09/29/2025 | Press release | Distributed by Public on 09/29/2025 09:06
MADISON, WI - Join staff and community members in celebrating the 25th Anniversary of Alicia Ashman Library on Saturday, October 11 from 10am - 12pm with a variety of activities highlighting the unique history of the library and the many patrons who have visited over the years.
The event will include remarks from Library Director Tana Elias, as well as Margie Navarre-Saaf, who was the first Supervisor at Alicia Ashman Library and went on to become the Borrower Services Manager for all nine Madison Public Libraries.
"Alicia Ashman Library has always offered something special to visitors, and I'm looking forward to talking about all the changes I've seen from 2000 to today," said Navarre-Saaf. "The celebration is a wonderful opportunity to remember together the people, services, and experiences we've shared within the walls of Alicia Ashman Library and envision a bright future for library service on the west side of Madison, too."
Attendees can participate in all-ages activities, such as:
Unveiling the Alicia Ashman Library time capsule from 2000
Viewing a collection of notes, drawings, pictures and more that were left in returned materials or in the book drops over the years with a "Book Drop Memories Discovered" exhibit
Putting together a custom-made 25th Anniversary edition Alicia Ashman Library community puzzle
Making a Mini Cake Sculpture with Bubbler Artist-in-Residence National Velvet
Sharing their first library memory, what they love about the library, and their hopes for the library of the future by adding candles to a non-edible cake created by Bubbler Artist-in-Residence National Velvet
Alicia Ashman Library is the most recently completed new library to be added to the Madison Public Library system, opening in its current location on High Point Road on October 14, 2000.

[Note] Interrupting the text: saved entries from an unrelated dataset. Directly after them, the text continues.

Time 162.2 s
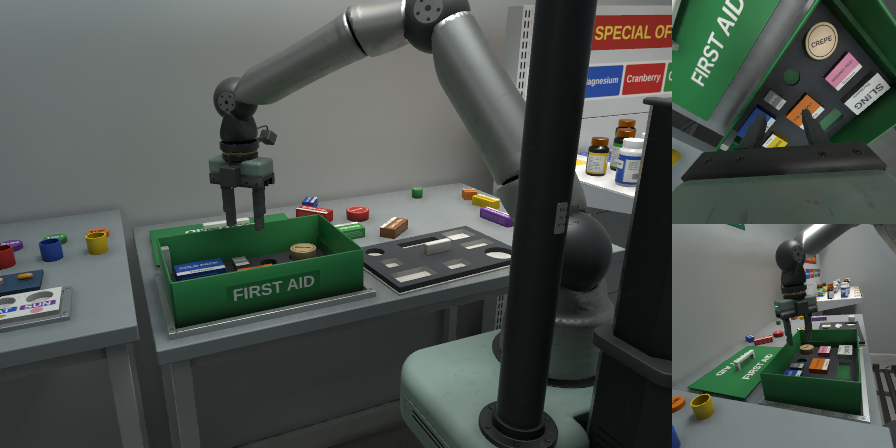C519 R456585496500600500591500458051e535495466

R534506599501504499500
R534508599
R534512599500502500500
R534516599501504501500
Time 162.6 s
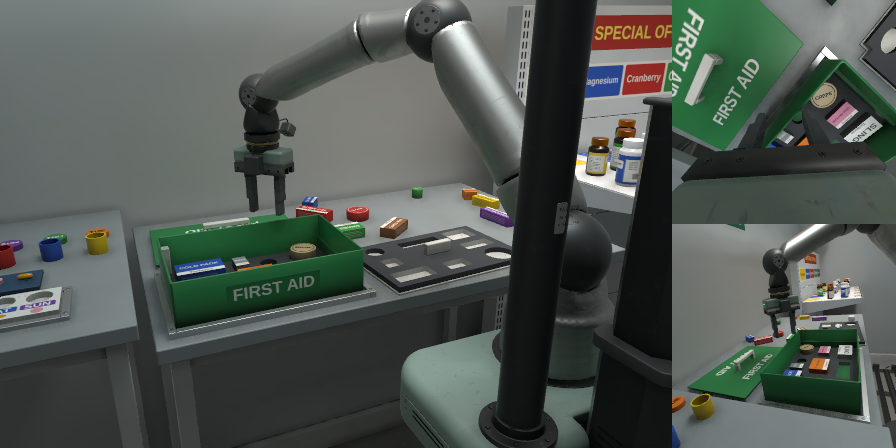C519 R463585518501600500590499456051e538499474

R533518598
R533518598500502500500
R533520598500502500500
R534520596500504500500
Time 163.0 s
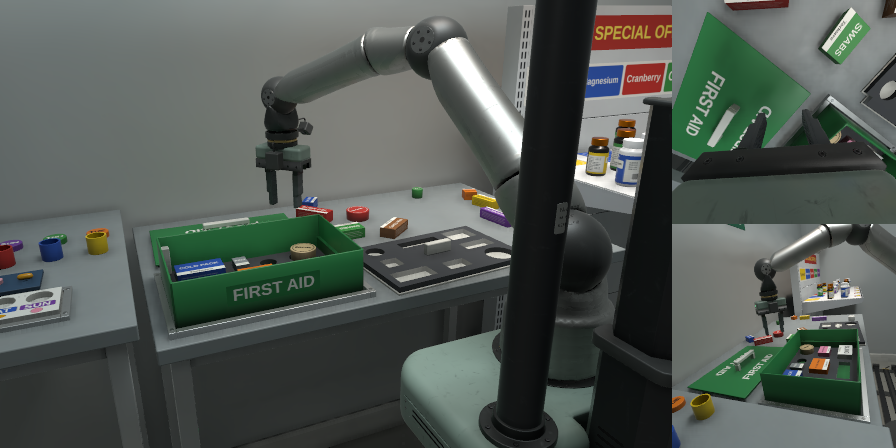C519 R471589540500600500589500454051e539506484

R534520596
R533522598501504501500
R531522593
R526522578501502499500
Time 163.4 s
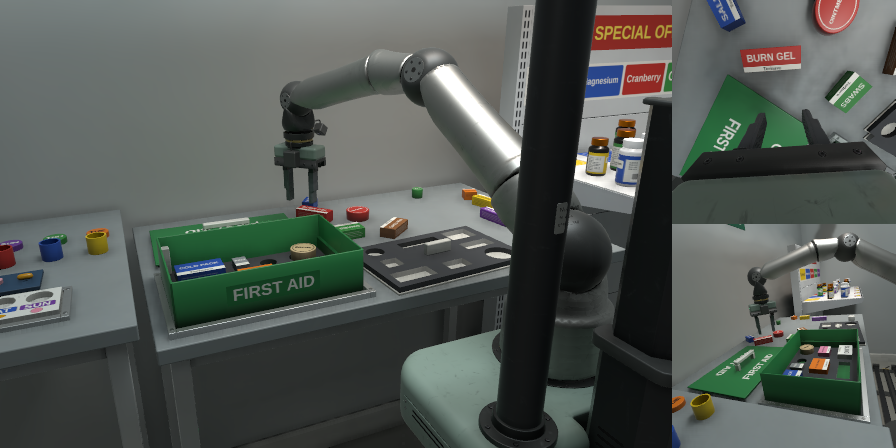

"It was really a community effort to get the library built," said Susan Hamlin, who served on the Common Council from 1991-2001 and made it a priority to establish library service on Madison's far west side.
Alongside project Co-Chair Donna Gray and former Madison Public Library Board President Tripp Widder, Hamlin worked to secure a spot in a neighborhood shopping center. While commercial businesses didn't want the corner lot, the large space was perfect for a new library.
As part of its $1.5 million fundraising effort, the Madison Public Library Foundation worked with Madison entrepreneurs Terrance and Judith Paul to name the library in honor of Alicia Ashman, a longtime Library Board and former Common Council member, who passed away in 2016.
On October 14, 2000, Ashman and Hamlin cut the grand opening ribbon together. According to Hamlin, Alicia Ashman Library's opening represented one example of libraries becoming not only places for literacy, but for community and connection.
"Madison was built on a neighborhood concept," Hamlin said, "and libraries contribute to that neighborhood concept."